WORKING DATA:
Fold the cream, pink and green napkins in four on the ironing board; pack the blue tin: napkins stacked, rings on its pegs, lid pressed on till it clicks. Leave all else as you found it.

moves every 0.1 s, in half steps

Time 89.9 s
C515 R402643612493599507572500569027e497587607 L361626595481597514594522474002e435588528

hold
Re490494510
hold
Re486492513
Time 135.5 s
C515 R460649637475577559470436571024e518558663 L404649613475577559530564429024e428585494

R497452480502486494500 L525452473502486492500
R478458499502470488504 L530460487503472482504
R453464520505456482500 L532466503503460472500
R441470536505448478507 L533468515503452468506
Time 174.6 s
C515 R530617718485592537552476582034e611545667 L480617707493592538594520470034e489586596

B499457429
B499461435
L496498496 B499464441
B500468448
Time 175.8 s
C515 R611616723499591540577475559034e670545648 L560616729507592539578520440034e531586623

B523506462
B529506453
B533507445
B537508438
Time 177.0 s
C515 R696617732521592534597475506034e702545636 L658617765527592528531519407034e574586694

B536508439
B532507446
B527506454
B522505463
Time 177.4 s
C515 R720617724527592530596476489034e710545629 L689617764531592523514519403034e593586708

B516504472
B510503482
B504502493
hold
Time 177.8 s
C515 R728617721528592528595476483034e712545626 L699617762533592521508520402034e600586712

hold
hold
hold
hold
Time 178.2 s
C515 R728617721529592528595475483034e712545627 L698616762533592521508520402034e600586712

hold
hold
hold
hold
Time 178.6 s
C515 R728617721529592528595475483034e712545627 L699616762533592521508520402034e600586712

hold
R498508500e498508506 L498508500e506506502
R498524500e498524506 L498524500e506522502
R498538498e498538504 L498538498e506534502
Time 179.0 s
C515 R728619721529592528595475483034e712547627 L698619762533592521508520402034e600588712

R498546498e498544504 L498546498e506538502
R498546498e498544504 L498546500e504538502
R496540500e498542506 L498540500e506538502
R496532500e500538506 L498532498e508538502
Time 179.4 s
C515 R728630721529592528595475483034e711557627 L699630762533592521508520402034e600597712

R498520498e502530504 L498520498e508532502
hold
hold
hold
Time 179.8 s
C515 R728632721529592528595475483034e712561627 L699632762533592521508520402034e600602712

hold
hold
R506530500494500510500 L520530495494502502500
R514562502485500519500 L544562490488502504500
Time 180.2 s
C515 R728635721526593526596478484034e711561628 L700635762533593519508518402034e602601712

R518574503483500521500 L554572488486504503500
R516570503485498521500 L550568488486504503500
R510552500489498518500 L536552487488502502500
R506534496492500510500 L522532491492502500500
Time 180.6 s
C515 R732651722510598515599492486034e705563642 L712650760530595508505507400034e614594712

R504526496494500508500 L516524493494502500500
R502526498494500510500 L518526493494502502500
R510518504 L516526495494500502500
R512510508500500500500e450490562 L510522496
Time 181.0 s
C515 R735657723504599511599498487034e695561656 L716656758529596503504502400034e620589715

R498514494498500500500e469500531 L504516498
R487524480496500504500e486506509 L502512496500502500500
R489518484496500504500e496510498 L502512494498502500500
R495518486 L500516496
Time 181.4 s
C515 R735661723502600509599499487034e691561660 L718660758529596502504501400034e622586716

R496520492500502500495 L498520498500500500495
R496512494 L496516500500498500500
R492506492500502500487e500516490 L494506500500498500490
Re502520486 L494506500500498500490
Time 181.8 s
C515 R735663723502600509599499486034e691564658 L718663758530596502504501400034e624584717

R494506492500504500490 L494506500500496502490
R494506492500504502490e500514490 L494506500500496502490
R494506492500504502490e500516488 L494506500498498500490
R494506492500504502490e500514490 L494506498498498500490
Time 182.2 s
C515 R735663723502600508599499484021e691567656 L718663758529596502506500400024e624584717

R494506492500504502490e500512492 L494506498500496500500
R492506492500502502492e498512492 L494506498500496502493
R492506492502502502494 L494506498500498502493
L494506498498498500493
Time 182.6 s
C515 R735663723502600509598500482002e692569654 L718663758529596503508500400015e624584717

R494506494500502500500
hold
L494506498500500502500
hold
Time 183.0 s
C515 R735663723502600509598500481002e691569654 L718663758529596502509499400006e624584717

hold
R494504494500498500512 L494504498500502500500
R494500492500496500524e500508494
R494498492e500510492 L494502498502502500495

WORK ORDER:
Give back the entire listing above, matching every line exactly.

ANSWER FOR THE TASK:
Fold the cream, pink and green napkins in four on the ironing board; pack the blue tin: napkins stacked, rings on its pegs, lid pressed on till it clicks. Leave all else as you found it.

moves every 0.1 s, in half steps

Time 89.9 s
C515 R402643612493599507572500569027e497587607 L361626595481597514594522474002e435588528

hold
Re490494510
hold
Re486492513
Time 135.5 s
C515 R460649637475577559470436571024e518558663 L404649613475577559530564429024e428585494

R497452480502486494500 L525452473502486492500
R478458499502470488504 L530460487503472482504
R453464520505456482500 L532466503503460472500
R441470536505448478507 L533468515503452468506
Time 174.6 s
C515 R530617718485592537552476582034e611545667 L480617707493592538594520470034e489586596

B499457429
B499461435
L496498496 B499464441
B500468448
Time 175.8 s
C515 R611616723499591540577475559034e670545648 L560616729507592539578520440034e531586623

B523506462
B529506453
B533507445
B537508438
Time 177.0 s
C515 R696617732521592534597475506034e702545636 L658617765527592528531519407034e574586694

B536508439
B532507446
B527506454
B522505463
Time 177.4 s
C515 R720617724527592530596476489034e710545629 L689617764531592523514519403034e593586708

B516504472
B510503482
B504502493
hold
Time 177.8 s
C515 R728617721528592528595476483034e712545626 L699617762533592521508520402034e600586712

hold
hold
hold
hold
Time 178.2 s
C515 R728617721529592528595475483034e712545627 L698616762533592521508520402034e600586712

hold
hold
hold
hold
Time 178.6 s
C515 R728617721529592528595475483034e712545627 L699616762533592521508520402034e600586712

hold
R498508500e498508506 L498508500e506506502
R498524500e498524506 L498524500e506522502
R498538498e498538504 L498538498e506534502
Time 179.0 s
C515 R728619721529592528595475483034e712547627 L698619762533592521508520402034e600588712

R498546498e498544504 L498546498e506538502
R498546498e498544504 L498546500e504538502
R496540500e498542506 L498540500e506538502
R496532500e500538506 L498532498e508538502
Time 179.4 s
C515 R728630721529592528595475483034e711557627 L699630762533592521508520402034e600597712

R498520498e502530504 L498520498e508532502
hold
hold
hold
Time 179.8 s
C515 R728632721529592528595475483034e712561627 L699632762533592521508520402034e600602712

hold
hold
R506530500494500510500 L520530495494502502500
R514562502485500519500 L544562490488502504500
Time 180.2 s
C515 R728635721526593526596478484034e711561628 L700635762533593519508518402034e602601712

R518574503483500521500 L554572488486504503500
R516570503485498521500 L550568488486504503500
R510552500489498518500 L536552487488502502500
R506534496492500510500 L522532491492502500500
Time 180.6 s
C515 R732651722510598515599492486034e705563642 L712650760530595508505507400034e614594712

R504526496494500508500 L516524493494502500500
R502526498494500510500 L518526493494502502500
R510518504 L516526495494500502500
R512510508500500500500e450490562 L510522496
Time 181.0 s
C515 R735657723504599511599498487034e695561656 L716656758529596503504502400034e620589715

R498514494498500500500e469500531 L504516498
R487524480496500504500e486506509 L502512496500502500500
R489518484496500504500e496510498 L502512494498502500500
R495518486 L500516496
Time 181.4 s
C515 R735661723502600509599499487034e691561660 L718660758529596502504501400034e622586716

R496520492500502500495 L498520498500500500495
R496512494 L496516500500498500500
R492506492500502500487e500516490 L494506500500498500490
Re502520486 L494506500500498500490
Time 181.8 s
C515 R735663723502600509599499486034e691564658 L718663758530596502504501400034e624584717

R494506492500504500490 L494506500500496502490
R494506492500504502490e500514490 L494506500500496502490
R494506492500504502490e500516488 L494506500498498500490
R494506492500504502490e500514490 L494506498498498500490
Time 182.2 s
C515 R735663723502600508599499484021e691567656 L718663758529596502506500400024e624584717

R494506492500504502490e500512492 L494506498500496500500
R492506492500502502492e498512492 L494506498500496502493
R492506492502502502494 L494506498500498502493
L494506498498498500493
Time 182.6 s
C515 R735663723502600509598500482002e692569654 L718663758529596503508500400015e624584717

R494506494500502500500
hold
L494506498500500502500
hold
Time 183.0 s
C515 R735663723502600509598500481002e691569654 L718663758529596502509499400006e624584717

hold
R494504494500498500512 L494504498500502500500
R494500492500496500524e500508494
R494498492e500510492 L494502498502502500495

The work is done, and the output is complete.